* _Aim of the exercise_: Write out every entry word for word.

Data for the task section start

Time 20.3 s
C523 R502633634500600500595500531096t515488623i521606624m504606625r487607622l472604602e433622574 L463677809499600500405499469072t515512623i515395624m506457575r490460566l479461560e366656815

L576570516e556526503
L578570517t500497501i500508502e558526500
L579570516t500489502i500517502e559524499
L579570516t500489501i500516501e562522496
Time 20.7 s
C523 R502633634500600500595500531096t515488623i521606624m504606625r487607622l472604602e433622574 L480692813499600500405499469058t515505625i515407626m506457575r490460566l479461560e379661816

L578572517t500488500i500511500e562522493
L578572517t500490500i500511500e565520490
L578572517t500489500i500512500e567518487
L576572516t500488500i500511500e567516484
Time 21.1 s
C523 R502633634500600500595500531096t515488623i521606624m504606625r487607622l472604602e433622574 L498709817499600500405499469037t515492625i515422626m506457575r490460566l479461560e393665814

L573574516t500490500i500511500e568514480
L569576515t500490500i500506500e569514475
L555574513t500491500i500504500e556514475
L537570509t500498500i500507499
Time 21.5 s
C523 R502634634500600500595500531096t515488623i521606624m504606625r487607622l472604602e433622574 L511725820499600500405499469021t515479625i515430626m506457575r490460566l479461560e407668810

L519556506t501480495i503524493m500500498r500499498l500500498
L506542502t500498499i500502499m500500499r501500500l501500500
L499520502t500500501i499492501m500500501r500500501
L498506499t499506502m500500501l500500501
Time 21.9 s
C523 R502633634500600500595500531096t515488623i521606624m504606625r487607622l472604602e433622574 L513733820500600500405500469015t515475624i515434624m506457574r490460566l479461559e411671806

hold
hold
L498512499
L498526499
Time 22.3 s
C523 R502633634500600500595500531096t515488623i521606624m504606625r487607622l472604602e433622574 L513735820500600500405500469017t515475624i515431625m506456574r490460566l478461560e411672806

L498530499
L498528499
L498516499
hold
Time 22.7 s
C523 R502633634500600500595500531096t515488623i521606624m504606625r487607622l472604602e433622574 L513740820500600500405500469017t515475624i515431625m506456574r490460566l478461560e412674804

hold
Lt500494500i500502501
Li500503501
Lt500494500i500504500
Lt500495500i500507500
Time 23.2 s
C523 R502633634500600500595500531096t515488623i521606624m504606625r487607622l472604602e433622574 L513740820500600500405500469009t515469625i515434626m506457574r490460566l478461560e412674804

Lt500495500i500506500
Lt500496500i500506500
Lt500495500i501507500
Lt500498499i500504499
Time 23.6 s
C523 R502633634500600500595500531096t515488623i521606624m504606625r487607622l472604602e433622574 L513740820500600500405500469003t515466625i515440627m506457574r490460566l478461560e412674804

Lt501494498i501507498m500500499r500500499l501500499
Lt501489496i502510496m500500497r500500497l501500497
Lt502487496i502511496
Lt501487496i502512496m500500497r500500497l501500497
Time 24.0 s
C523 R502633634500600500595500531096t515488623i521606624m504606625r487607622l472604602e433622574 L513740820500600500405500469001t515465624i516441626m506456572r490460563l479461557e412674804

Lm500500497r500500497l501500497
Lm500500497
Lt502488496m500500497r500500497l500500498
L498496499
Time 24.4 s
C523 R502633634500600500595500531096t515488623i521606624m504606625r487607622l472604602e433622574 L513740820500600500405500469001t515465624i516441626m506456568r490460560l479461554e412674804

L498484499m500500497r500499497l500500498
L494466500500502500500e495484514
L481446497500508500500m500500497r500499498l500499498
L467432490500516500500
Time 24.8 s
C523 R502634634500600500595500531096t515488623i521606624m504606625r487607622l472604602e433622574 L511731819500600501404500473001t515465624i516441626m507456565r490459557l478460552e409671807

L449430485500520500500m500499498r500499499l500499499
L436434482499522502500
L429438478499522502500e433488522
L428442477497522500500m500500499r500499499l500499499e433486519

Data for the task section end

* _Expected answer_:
Time 20.3 s
C523 R502633634500600500595500531096t515488623i521606624m504606625r487607622l472604602e433622574 L463677809499600500405499469072t515512623i515395624m506457575r490460566l479461560e366656815

L576570516e556526503
L578570517t500497501i500508502e558526500
L579570516t500489502i500517502e559524499
L579570516t500489501i500516501e562522496
Time 20.7 s
C523 R502633634500600500595500531096t515488623i521606624m504606625r487607622l472604602e433622574 L480692813499600500405499469058t515505625i515407626m506457575r490460566l479461560e379661816

L578572517t500488500i500511500e562522493
L578572517t500490500i500511500e565520490
L578572517t500489500i500512500e567518487
L576572516t500488500i500511500e567516484
Time 21.1 s
C523 R502633634500600500595500531096t515488623i521606624m504606625r487607622l472604602e433622574 L498709817499600500405499469037t515492625i515422626m506457575r490460566l479461560e393665814

L573574516t500490500i500511500e568514480
L569576515t500490500i500506500e569514475
L555574513t500491500i500504500e556514475
L537570509t500498500i500507499
Time 21.5 s
C523 R502634634500600500595500531096t515488623i521606624m504606625r487607622l472604602e433622574 L511725820499600500405499469021t515479625i515430626m506457575r490460566l479461560e407668810

L519556506t501480495i503524493m500500498r500499498l500500498
L506542502t500498499i500502499m500500499r501500500l501500500
L499520502t500500501i499492501m500500501r500500501
L498506499t499506502m500500501l500500501
Time 21.9 s
C523 R502633634500600500595500531096t515488623i521606624m504606625r487607622l472604602e433622574 L513733820500600500405500469015t515475624i515434624m506457574r490460566l479461559e411671806

hold
hold
L498512499
L498526499
Time 22.3 s
C523 R502633634500600500595500531096t515488623i521606624m504606625r487607622l472604602e433622574 L513735820500600500405500469017t515475624i515431625m506456574r490460566l478461560e411672806

L498530499
L498528499
L498516499
hold
Time 22.7 s
C523 R502633634500600500595500531096t515488623i521606624m504606625r487607622l472604602e433622574 L513740820500600500405500469017t515475624i515431625m506456574r490460566l478461560e412674804

hold
Lt500494500i500502501
Li500503501
Lt500494500i500504500
Lt500495500i500507500
Time 23.2 s
C523 R502633634500600500595500531096t515488623i521606624m504606625r487607622l472604602e433622574 L513740820500600500405500469009t515469625i515434626m506457574r490460566l478461560e412674804

Lt500495500i500506500
Lt500496500i500506500
Lt500495500i501507500
Lt500498499i500504499
Time 23.6 s
C523 R502633634500600500595500531096t515488623i521606624m504606625r487607622l472604602e433622574 L513740820500600500405500469003t515466625i515440627m506457574r490460566l478461560e412674804

Lt501494498i501507498m500500499r500500499l501500499
Lt501489496i502510496m500500497r500500497l501500497
Lt502487496i502511496
Lt501487496i502512496m500500497r500500497l501500497
Time 24.0 s
C523 R502633634500600500595500531096t515488623i521606624m504606625r487607622l472604602e433622574 L513740820500600500405500469001t515465624i516441626m506456572r490460563l479461557e412674804

Lm500500497r500500497l501500497
Lm500500497
Lt502488496m500500497r500500497l500500498
L498496499
Time 24.4 s
C523 R502633634500600500595500531096t515488623i521606624m504606625r487607622l472604602e433622574 L513740820500600500405500469001t515465624i516441626m506456568r490460560l479461554e412674804

L498484499m500500497r500499497l500500498
L494466500500502500500e495484514
L481446497500508500500m500500497r500499498l500499498
L467432490500516500500
Time 24.8 s
C523 R502634634500600500595500531096t515488623i521606624m504606625r487607622l472604602e433622574 L511731819500600501404500473001t515465624i516441626m507456565r490459557l478460552e409671807

L449430485500520500500m500499498r500499499l500499499
L436434482499522502500
L429438478499522502500e433488522
L428442477497522500500m500500499r500499499l500499499e433486519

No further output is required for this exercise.